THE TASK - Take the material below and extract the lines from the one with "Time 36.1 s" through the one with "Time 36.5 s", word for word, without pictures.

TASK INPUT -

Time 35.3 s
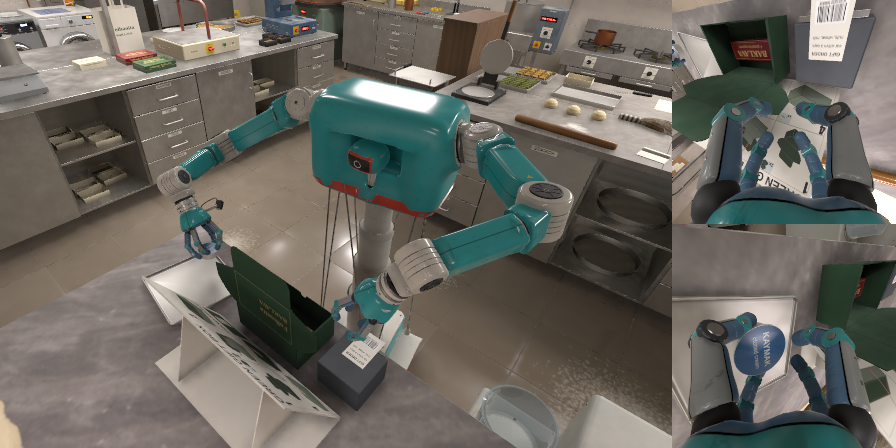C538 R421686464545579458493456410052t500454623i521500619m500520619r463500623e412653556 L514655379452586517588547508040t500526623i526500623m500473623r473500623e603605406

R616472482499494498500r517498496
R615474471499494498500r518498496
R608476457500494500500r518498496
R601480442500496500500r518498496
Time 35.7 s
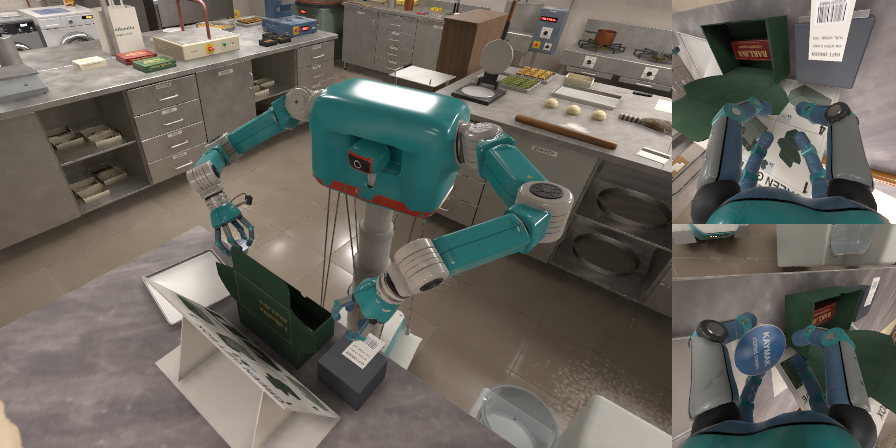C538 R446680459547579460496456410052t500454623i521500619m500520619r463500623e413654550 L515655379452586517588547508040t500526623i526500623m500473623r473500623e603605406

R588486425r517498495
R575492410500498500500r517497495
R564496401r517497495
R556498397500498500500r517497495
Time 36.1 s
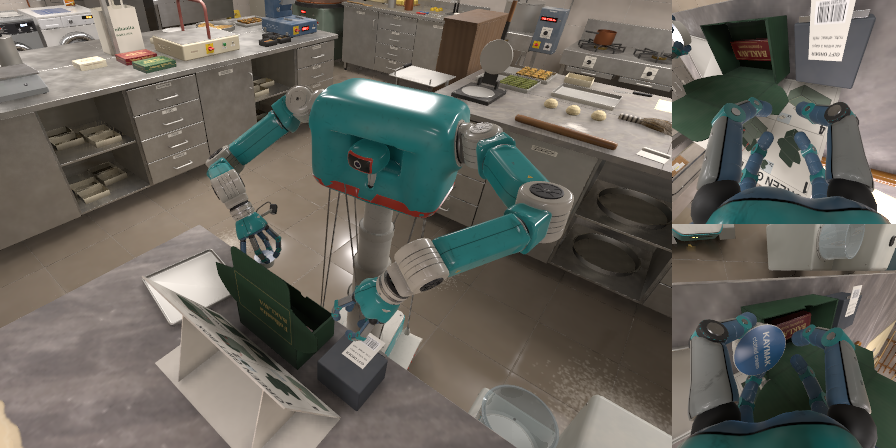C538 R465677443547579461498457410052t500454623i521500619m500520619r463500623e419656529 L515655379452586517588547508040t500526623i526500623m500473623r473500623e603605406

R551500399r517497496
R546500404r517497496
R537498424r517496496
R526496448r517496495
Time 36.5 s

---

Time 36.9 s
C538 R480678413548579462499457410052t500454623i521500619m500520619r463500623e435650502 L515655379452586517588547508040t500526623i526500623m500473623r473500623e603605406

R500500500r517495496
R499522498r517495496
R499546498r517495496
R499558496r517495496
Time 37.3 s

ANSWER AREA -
Time 36.1 s
C538 R465677443547579461498457410052t500454623i521500619m500520619r463500623e419656529 L515655379452586517588547508040t500526623i526500623m500473623r473500623e603605406

R551500399r517497496
R546500404r517497496
R537498424r517496496
R526496448r517496495
Time 36.5 s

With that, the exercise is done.